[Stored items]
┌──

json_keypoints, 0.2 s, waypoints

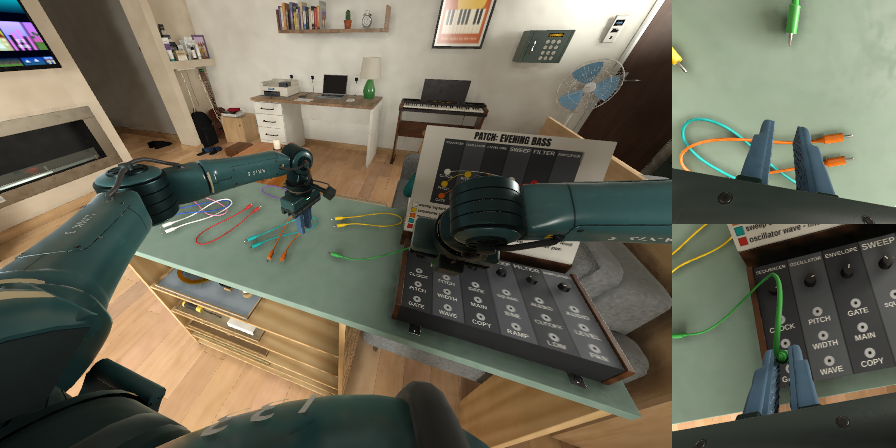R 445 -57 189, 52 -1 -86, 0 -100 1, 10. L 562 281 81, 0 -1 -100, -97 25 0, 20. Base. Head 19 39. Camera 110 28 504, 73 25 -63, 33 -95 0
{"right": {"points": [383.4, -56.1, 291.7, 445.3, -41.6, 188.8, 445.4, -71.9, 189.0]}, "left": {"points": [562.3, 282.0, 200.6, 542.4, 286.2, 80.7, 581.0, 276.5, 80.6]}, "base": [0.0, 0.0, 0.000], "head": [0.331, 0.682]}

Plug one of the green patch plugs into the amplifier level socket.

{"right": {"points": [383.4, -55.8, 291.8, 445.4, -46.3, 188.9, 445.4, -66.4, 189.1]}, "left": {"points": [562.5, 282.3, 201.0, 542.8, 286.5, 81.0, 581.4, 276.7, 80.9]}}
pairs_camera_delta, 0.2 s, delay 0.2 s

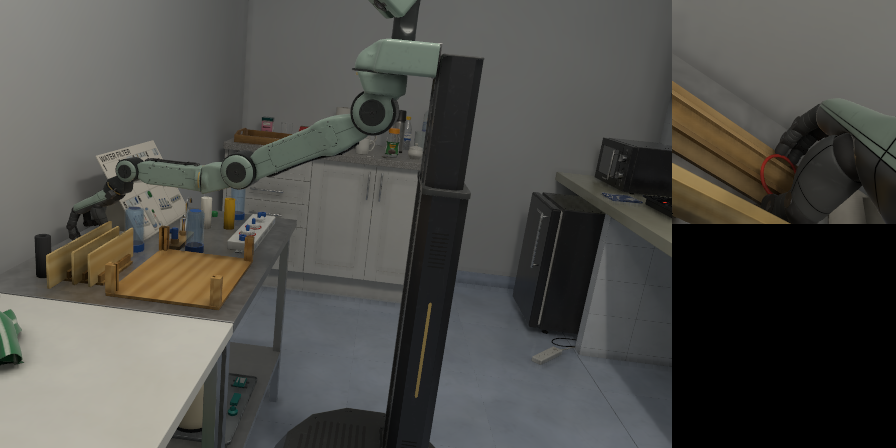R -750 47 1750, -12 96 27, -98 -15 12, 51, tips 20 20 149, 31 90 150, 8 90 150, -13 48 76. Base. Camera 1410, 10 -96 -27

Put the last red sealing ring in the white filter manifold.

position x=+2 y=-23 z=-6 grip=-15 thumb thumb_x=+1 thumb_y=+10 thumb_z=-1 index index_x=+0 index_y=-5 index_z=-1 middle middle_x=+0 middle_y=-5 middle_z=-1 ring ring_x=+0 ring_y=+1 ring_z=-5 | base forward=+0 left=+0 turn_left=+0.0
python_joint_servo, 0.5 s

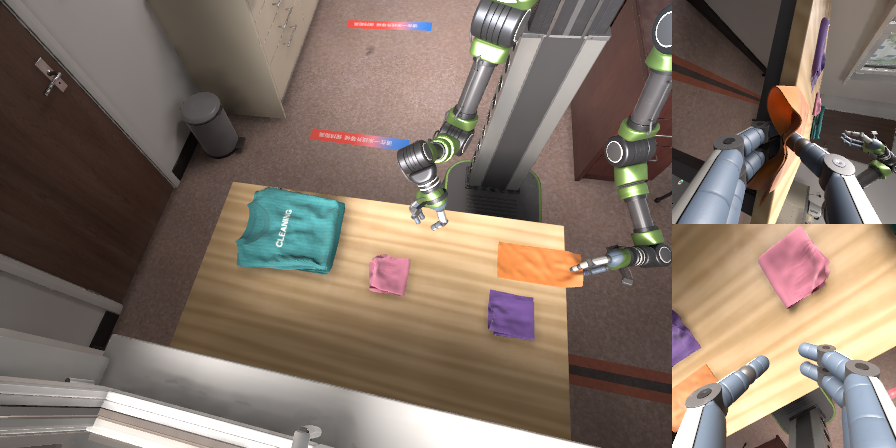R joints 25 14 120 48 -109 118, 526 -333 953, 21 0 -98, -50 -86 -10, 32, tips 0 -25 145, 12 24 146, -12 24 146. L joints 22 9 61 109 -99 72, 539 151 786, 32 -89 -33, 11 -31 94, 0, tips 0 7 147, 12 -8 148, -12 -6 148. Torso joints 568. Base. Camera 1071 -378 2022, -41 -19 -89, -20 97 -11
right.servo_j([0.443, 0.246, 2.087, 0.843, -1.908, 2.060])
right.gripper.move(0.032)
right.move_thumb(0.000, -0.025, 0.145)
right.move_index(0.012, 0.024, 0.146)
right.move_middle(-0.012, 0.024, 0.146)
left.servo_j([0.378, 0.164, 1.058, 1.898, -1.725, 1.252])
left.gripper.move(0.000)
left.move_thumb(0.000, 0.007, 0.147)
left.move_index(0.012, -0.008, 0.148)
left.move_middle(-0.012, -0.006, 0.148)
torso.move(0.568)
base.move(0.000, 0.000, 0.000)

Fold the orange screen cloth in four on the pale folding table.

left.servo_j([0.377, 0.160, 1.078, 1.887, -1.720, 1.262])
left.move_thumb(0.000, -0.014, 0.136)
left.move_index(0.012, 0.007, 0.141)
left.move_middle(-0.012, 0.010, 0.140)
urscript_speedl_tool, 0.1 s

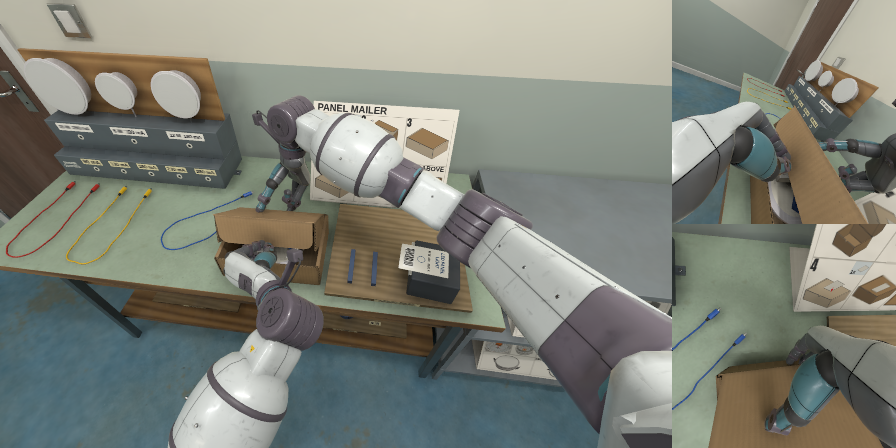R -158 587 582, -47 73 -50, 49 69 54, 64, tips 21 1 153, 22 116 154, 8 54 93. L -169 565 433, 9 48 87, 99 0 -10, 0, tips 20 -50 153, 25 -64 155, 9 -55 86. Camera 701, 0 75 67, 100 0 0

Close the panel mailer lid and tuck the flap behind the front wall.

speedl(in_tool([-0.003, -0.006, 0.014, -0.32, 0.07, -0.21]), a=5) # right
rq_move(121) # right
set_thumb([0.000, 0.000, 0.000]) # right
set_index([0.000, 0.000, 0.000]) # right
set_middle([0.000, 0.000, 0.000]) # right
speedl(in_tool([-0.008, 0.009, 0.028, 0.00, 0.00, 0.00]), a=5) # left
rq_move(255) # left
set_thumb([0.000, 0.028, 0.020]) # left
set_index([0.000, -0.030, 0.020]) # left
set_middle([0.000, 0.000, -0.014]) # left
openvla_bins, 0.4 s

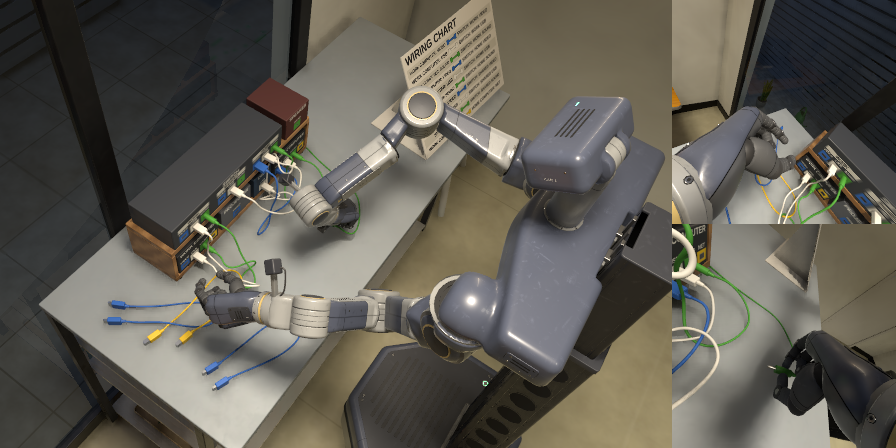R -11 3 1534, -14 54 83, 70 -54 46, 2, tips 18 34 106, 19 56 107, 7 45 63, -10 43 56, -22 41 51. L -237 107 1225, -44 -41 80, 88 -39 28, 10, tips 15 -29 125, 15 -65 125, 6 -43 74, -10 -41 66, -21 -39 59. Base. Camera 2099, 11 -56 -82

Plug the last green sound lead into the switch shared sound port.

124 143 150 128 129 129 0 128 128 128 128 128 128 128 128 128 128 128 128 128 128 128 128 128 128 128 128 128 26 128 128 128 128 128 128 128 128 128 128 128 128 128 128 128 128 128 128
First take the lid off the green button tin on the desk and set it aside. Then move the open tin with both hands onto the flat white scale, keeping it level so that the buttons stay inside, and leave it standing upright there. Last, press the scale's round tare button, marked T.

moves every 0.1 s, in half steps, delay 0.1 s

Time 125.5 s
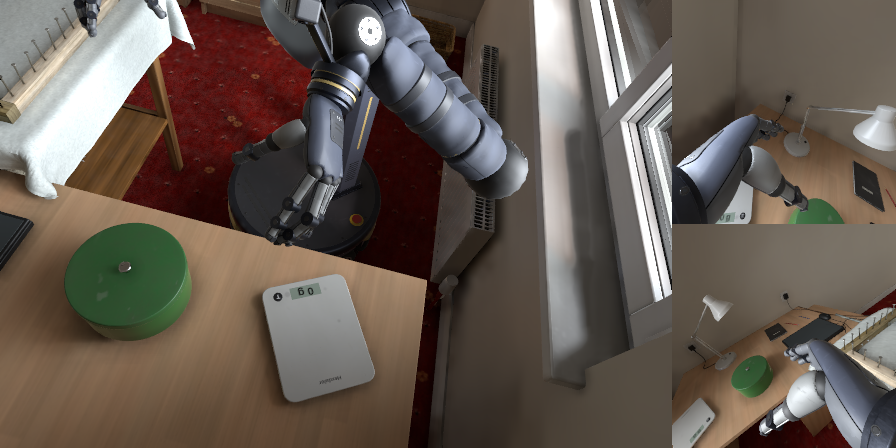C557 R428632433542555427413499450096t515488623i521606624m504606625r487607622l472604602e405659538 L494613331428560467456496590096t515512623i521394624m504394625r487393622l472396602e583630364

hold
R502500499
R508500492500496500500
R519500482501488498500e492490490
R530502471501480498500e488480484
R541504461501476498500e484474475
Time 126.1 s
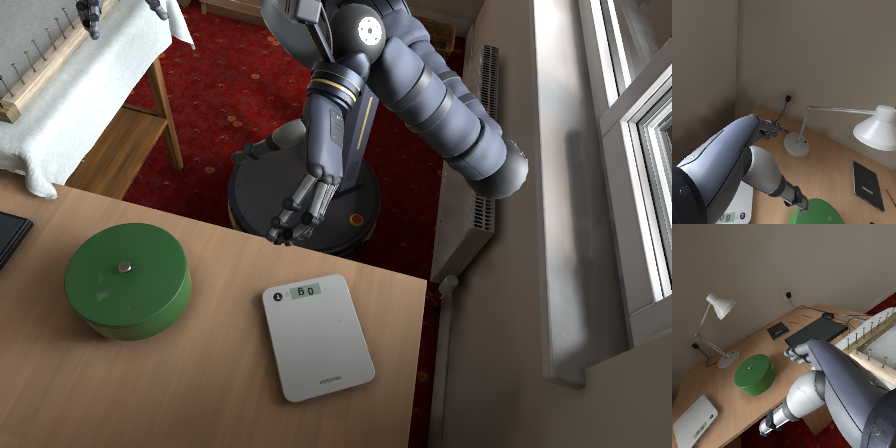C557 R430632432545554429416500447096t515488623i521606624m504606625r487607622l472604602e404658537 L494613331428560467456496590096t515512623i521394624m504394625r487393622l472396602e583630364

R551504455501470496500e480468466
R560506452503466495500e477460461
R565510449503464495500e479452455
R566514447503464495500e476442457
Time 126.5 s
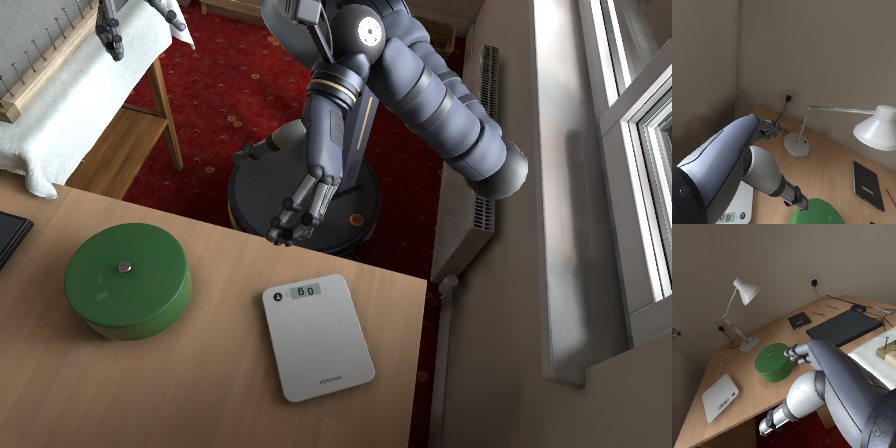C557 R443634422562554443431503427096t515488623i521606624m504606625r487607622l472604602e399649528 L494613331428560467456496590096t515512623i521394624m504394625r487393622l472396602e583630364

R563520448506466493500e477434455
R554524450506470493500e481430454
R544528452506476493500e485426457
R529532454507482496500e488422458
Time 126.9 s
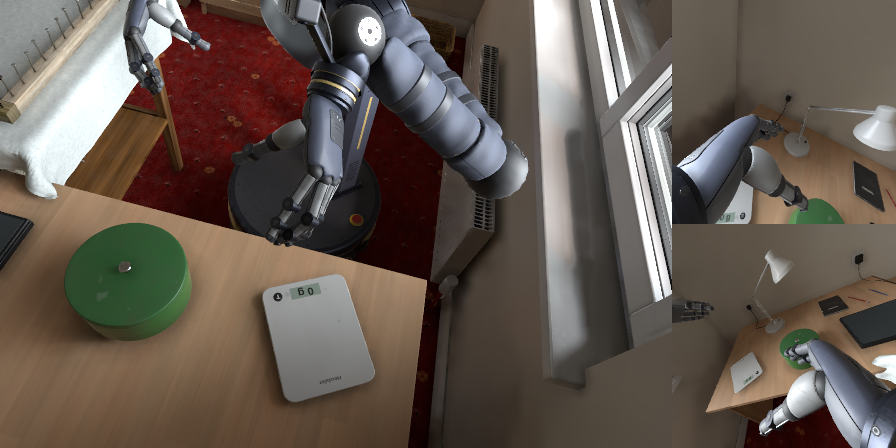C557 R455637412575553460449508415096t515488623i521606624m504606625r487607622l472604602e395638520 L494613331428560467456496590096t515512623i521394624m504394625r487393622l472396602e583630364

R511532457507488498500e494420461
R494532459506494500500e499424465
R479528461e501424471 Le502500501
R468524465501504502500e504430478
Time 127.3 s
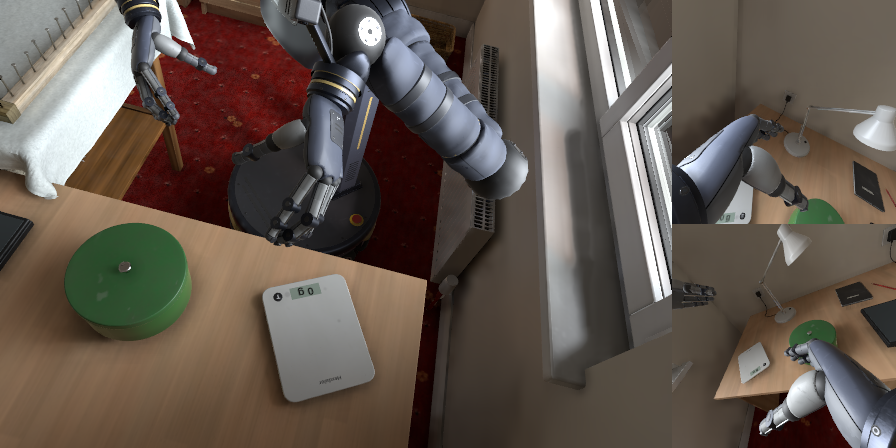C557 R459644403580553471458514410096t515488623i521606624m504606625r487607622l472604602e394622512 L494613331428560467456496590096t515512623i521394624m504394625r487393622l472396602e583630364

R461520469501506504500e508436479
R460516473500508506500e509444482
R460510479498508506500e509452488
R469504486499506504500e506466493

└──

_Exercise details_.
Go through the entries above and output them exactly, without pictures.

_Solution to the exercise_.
json_keypoints, 0.2 s, waypoints

R 445 -57 189, 52 -1 -86, 0 -100 1, 10. L 562 281 81, 0 -1 -100, -97 25 0, 20. Base. Head 19 39. Camera 110 28 504, 73 25 -63, 33 -95 0
{"right": {"points": [383.4, -56.1, 291.7, 445.3, -41.6, 188.8, 445.4, -71.9, 189.0]}, "left": {"points": [562.3, 282.0, 200.6, 542.4, 286.2, 80.7, 581.0, 276.5, 80.6]}, "base": [0.0, 0.0, 0.000], "head": [0.331, 0.682]}

Plug one of the green patch plugs into the amplifier level socket.

{"right": {"points": [383.4, -55.8, 291.8, 445.4, -46.3, 188.9, 445.4, -66.4, 189.1]}, "left": {"points": [562.5, 282.3, 201.0, 542.8, 286.5, 81.0, 581.4, 276.7, 80.9]}}
pairs_camera_delta, 0.2 s, delay 0.2 s

R -750 47 1750, -12 96 27, -98 -15 12, 51, tips 20 20 149, 31 90 150, 8 90 150, -13 48 76. Base. Camera 1410, 10 -96 -27

Put the last red sealing ring in the white filter manifold.

position x=+2 y=-23 z=-6 grip=-15 thumb thumb_x=+1 thumb_y=+10 thumb_z=-1 index index_x=+0 index_y=-5 index_z=-1 middle middle_x=+0 middle_y=-5 middle_z=-1 ring ring_x=+0 ring_y=+1 ring_z=-5 | base forward=+0 left=+0 turn_left=+0.0
python_joint_servo, 0.5 s

R joints 25 14 120 48 -109 118, 526 -333 953, 21 0 -98, -50 -86 -10, 32, tips 0 -25 145, 12 24 146, -12 24 146. L joints 22 9 61 109 -99 72, 539 151 786, 32 -89 -33, 11 -31 94, 0, tips 0 7 147, 12 -8 148, -12 -6 148. Torso joints 568. Base. Camera 1071 -378 2022, -41 -19 -89, -20 97 -11
right.servo_j([0.443, 0.246, 2.087, 0.843, -1.908, 2.060])
right.gripper.move(0.032)
right.move_thumb(0.000, -0.025, 0.145)
right.move_index(0.012, 0.024, 0.146)
right.move_middle(-0.012, 0.024, 0.146)
left.servo_j([0.378, 0.164, 1.058, 1.898, -1.725, 1.252])
left.gripper.move(0.000)
left.move_thumb(0.000, 0.007, 0.147)
left.move_index(0.012, -0.008, 0.148)
left.move_middle(-0.012, -0.006, 0.148)
torso.move(0.568)
base.move(0.000, 0.000, 0.000)

Fold the orange screen cloth in four on the pale folding table.

left.servo_j([0.377, 0.160, 1.078, 1.887, -1.720, 1.262])
left.move_thumb(0.000, -0.014, 0.136)
left.move_index(0.012, 0.007, 0.141)
left.move_middle(-0.012, 0.010, 0.140)
urscript_speedl_tool, 0.1 s

R -158 587 582, -47 73 -50, 49 69 54, 64, tips 21 1 153, 22 116 154, 8 54 93. L -169 565 433, 9 48 87, 99 0 -10, 0, tips 20 -50 153, 25 -64 155, 9 -55 86. Camera 701, 0 75 67, 100 0 0

Close the panel mailer lid and tuck the flap behind the front wall.

speedl(in_tool([-0.003, -0.006, 0.014, -0.32, 0.07, -0.21]), a=5) # right
rq_move(121) # right
set_thumb([0.000, 0.000, 0.000]) # right
set_index([0.000, 0.000, 0.000]) # right
set_middle([0.000, 0.000, 0.000]) # right
speedl(in_tool([-0.008, 0.009, 0.028, 0.00, 0.00, 0.00]), a=5) # left
rq_move(255) # left
set_thumb([0.000, 0.028, 0.020]) # left
set_index([0.000, -0.030, 0.020]) # left
set_middle([0.000, 0.000, -0.014]) # left
openvla_bins, 0.4 s

R -11 3 1534, -14 54 83, 70 -54 46, 2, tips 18 34 106, 19 56 107, 7 45 63, -10 43 56, -22 41 51. L -237 107 1225, -44 -41 80, 88 -39 28, 10, tips 15 -29 125, 15 -65 125, 6 -43 74, -10 -41 66, -21 -39 59. Base. Camera 2099, 11 -56 -82

Plug the last green sound lead into the switch shared sound port.

124 143 150 128 129 129 0 128 128 128 128 128 128 128 128 128 128 128 128 128 128 128 128 128 128 128 128 128 26 128 128 128 128 128 128 128 128 128 128 128 128 128 128 128 128 128 128
First take the lid off the green button tin on the desk and set it aside. Then move the open tin with both hands onto the flat white scale, keeping it level so that the buttons stay inside, and leave it standing upright there. Last, press the scale's round tare button, marked T.

moves every 0.1 s, in half steps, delay 0.1 s

Time 125.5 s
C557 R428632433542555427413499450096t515488623i521606624m504606625r487607622l472604602e405659538 L494613331428560467456496590096t515512623i521394624m504394625r487393622l472396602e583630364

hold
R502500499
R508500492500496500500
R519500482501488498500e492490490
R530502471501480498500e488480484
R541504461501476498500e484474475
Time 126.1 s
C557 R430632432545554429416500447096t515488623i521606624m504606625r487607622l472604602e404658537 L494613331428560467456496590096t515512623i521394624m504394625r487393622l472396602e583630364

R551504455501470496500e480468466
R560506452503466495500e477460461
R565510449503464495500e479452455
R566514447503464495500e476442457
Time 126.5 s
C557 R443634422562554443431503427096t515488623i521606624m504606625r487607622l472604602e399649528 L494613331428560467456496590096t515512623i521394624m504394625r487393622l472396602e583630364

R563520448506466493500e477434455
R554524450506470493500e481430454
R544528452506476493500e485426457
R529532454507482496500e488422458
Time 126.9 s
C557 R455637412575553460449508415096t515488623i521606624m504606625r487607622l472604602e395638520 L494613331428560467456496590096t515512623i521394624m504394625r487393622l472396602e583630364

R511532457507488498500e494420461
R494532459506494500500e499424465
R479528461e501424471 Le502500501
R468524465501504502500e504430478
Time 127.3 s
C557 R459644403580553471458514410096t515488623i521606624m504606625r487607622l472604602e394622512 L494613331428560467456496590096t515512623i521394624m504394625r487393622l472396602e583630364

R461520469501506504500e508436479
R460516473500508506500e509444482
R460510479498508506500e509452488
R469504486499506504500e506466493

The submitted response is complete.